The apparatus 100 further includes a securing assembly 140 to selectively restrict movement between the first portion 110 of the support member 102 and the engaged siding piece. In this embodiment, the securing assembly 140 includes a cam 142 pivotably coupled to the first portion 110, a lever 148 coupled to the cam 142, and a contact element 160. The cam 142 has a surface 143 and can be a cylindrical member attached by a fastener 146 to the first portion 110 in an eccentric arrangement. In other embodiments, the cam can have a non-cylindrical shape and be attached to the first portion 110 to provide a driving force generally normal to a plane defined by the base plate 112. The contact element 160 is positioned over the aperture 113 in the base plate 112 and includes a first end portion 162 attached to the base plate 112 and a second end portion 164 opposite the first end portion 162. The contact element 160 also includes a first surface 166 configured to contact the surface 143 of the cam 142 and a second surface 168 configured to contact the front surface of the engaged siding piece. At least the second surface 168 of the contact element 160 can be made of a compressible material. An advantage of the compressible material is that it allows the contact element 160 to compensate for variations in siding thickness and surface texture. Moreover, the compressible material will not mark or otherwise damage the siding when the contact element 160 engages the siding.

In one aspect of this embodiment, the first surface 166 of the contact element 160 has a first coefficient of friction and the second surface 168 has a second coefficient of friction greater than the first coefficient of friction. For example, the first surface 166 can be made of a nylon material and the second surface 168 can be made of a rubber material. Alternatively, the contact element 160 can be made of Teflon® coated rubber, Kevlar®, enclosed foam, and/or other suitable materials.

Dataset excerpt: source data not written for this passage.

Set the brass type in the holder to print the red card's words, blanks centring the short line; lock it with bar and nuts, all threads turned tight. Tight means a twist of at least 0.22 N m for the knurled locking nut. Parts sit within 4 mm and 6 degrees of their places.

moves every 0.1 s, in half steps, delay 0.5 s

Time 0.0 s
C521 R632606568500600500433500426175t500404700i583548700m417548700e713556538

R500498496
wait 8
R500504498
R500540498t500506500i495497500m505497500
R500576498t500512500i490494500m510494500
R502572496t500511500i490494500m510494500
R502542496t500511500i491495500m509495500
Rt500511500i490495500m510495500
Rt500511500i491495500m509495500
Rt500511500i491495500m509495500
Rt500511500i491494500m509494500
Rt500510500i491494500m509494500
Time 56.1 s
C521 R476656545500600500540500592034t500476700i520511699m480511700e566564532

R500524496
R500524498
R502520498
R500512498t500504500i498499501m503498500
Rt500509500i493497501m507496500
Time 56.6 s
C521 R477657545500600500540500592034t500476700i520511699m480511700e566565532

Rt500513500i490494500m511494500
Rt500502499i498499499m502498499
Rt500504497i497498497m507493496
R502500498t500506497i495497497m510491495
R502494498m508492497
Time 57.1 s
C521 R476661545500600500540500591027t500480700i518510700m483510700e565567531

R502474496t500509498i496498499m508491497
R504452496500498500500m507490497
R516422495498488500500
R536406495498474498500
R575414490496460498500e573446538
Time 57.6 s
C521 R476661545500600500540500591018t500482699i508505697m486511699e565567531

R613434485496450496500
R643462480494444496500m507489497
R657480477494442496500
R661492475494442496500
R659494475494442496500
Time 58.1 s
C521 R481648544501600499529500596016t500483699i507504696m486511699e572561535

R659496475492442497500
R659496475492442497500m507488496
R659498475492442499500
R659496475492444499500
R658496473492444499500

Accordingly, the low friction first surface 166 allows the cam 142 to pivot easily while the high friction second surface 168 contacts a front surface of the engaged siding piece to prevent the piece from moving relative to the first portion 110, as described in greater detail below with reference to FIG. 3. In other embodiments, such as those described below with reference to FIG. 6, the securing assembly 140 can have a different configuration. For example, the contact element 160 can be attached to the cam 142 or the surfaces of the contact element 160 can have the same coefficient of friction.

FIG. 3 is a schematic cross-sectional side view of the apparatus 100 engaging a first siding piece 10 and supporting a second siding piece 20. The first siding piece 10 is attached to a wall 30 with a plurality of fasteners 19 (only one shown). To engage the first siding piece 10, the second portion 194 of the engagement member 190 slides behind the first siding piece 10. More specifically, the second portion 194 slides upwardly along the back surface 15 of the first siding piece 10 until the first portion 192 of the engagement member 190 contacts a bottom surface 12 of the first siding piece 10. Accordingly, a bottom portion 18 of the first siding piece 10 is received between the engagement member 190 and the base plate 112.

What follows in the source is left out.